Tuttavia "a 6-7 anni la balbuzie si può cronicizzare per la concomitanza di vari fattori – sottolinea la Mastrangeli-: il confronto con altri bambini che possono prendersi gioco di lui, gli atteggiamenti non adeguati da parte degli insegnanti, l'ansia crescente dei genitori. Il disturbo, allora, si evolve e condiziona molti aspetti della personalità".
L'ORIGINE DELLA BALBUZIE. Anche se non si è ancora raggiunta una certezza scientifica sulle sue cause, è opinione comune e condivisa degli studiosi considerare alla base della sindrome alcuni fattori determinanti, quali la genetica, la familiarità alla balbuzie da parte dei genitori (che conduce ad un'acquisizione del problema da parte del bimbo piccolo), e fattori scatenanti (ambientali e funzionali), emotivo-comportamentali, legati a traumi di natura affettiva, di relazione o organica.
"Il disturbo ha delle ripercussioni emotive, verbali, psicologiche, affettive conseguenti un linguaggio articolato in modo molto faticoso o percepito come tale da chi ne soffre – spiega il dottor Di Liberto del Cild-. La sindrome dunque è multifattoriale e poliforma, stratificata a livelli, con una rilevante componente psicologica e ambientale. Il balbuziente – aggiunge Di Liberto -, è un individuo con una cornice di storia personale e sociale particolare che non può essere generalizzata con nessun altra storia di balbuzie. A confermarlo sono i quasi 4mila pazienti che nel corso degli ultimi vent'anni ho avuto modo di incontrare: anche elaborando classificazioni cliniche, tecniche specialistiche su come si balbetta, resta una malattia assolutamente soggettiva. Per questo vale la pena capire cosa c'è dietro. Questo rappresenta anche un dato di prudenza terapeutica essenziale, in vista di un percorso rieducativo".
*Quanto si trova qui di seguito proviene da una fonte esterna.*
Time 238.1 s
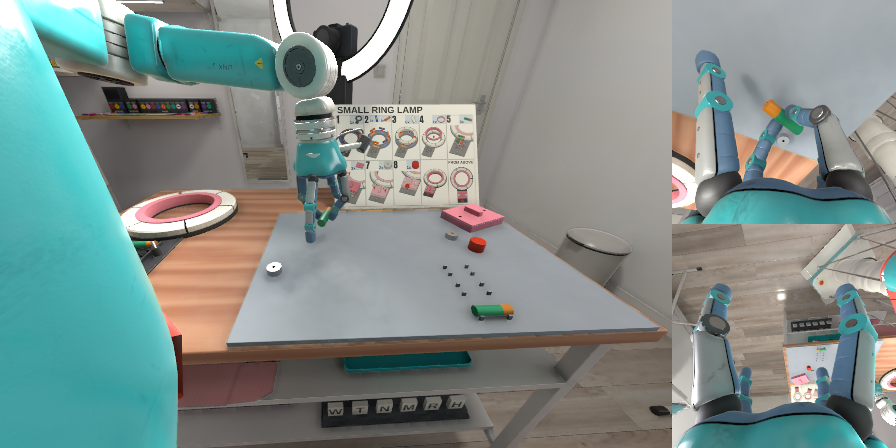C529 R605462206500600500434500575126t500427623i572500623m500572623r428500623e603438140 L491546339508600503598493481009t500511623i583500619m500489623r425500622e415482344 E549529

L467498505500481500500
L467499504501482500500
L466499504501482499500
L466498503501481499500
LA VITA COMPROMESSA. L'esistenza di chi balbetta viene penalizzata a largo raggio, con conseguenti frustrazioni e pesanti ripercussioni a livello psicologico e relazionale. "La persona influenzata dalle difficoltà verbali si sente limitata nelle aspirazioni e nei rapporti sociali, non riesce ad esprimere le proprie potenzialità – precisa la dottoressa Mastrangeli -,: manifesta forte ansia e tensione anche al solo pensiero di dover parlare. La maggior parte delle persone che presenta questo disturbo lo vive come un tabù, una vergogna da nascondere e mascherare il più possibile all'esterno. Per proteggersi, il balbuziente manifesta frequentemente atteggiamenti di rinuncia, fuga, mascheramento delle difficoltà. A livello emotivo sviluppa spesso rabbia verso se stesso, aggressività mascherata o manifesta verso gli altri, vergogna per le prese in giro, senso di colpa per non essere in grado di esprimersi, tutti fattori che determinano una scarsa autostima. Le reazioni più comuni sono chiusura, rabbia, senso di impotenza, sfiducia, vergogna, imbarazzo, senso di colpa".
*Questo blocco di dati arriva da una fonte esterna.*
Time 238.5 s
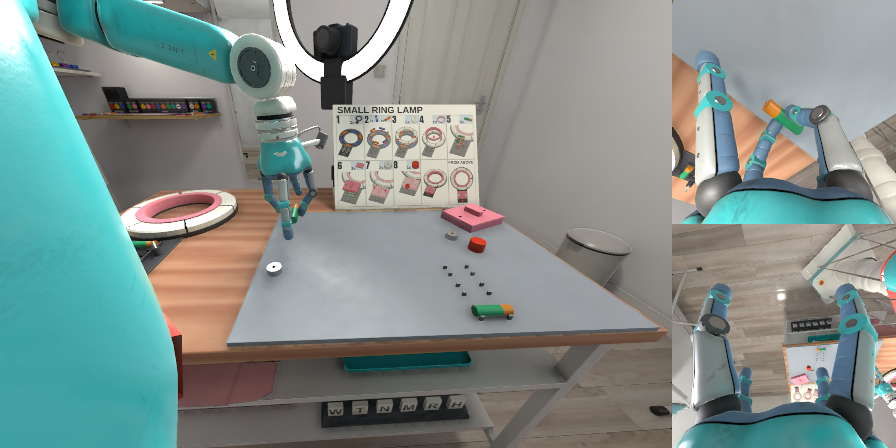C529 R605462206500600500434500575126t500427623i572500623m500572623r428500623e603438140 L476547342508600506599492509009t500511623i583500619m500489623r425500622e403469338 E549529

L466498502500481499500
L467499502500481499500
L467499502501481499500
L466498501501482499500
IL PERCORSO TERAPEUTICO. Grande volontà e determinazione sono, secondo i terapeuti di settore, le chiavi necessarie per intraprendere un percorso rieducativo (che in genere unisce esercizi fonetici, vocali, ma anche di natura psicologica), capace di condurre progressivamente al miglioramento, se non alla completa eliminazione del problema. Un cammino che si rivela in molti casi complesso, e che richiede impegno costante, anche a casa. Cruciale è, a detta degli studiosi, il contributo dei familiari, spesso chiamati a colloquio con i terapeuti prima o durante il programma di rieducazione.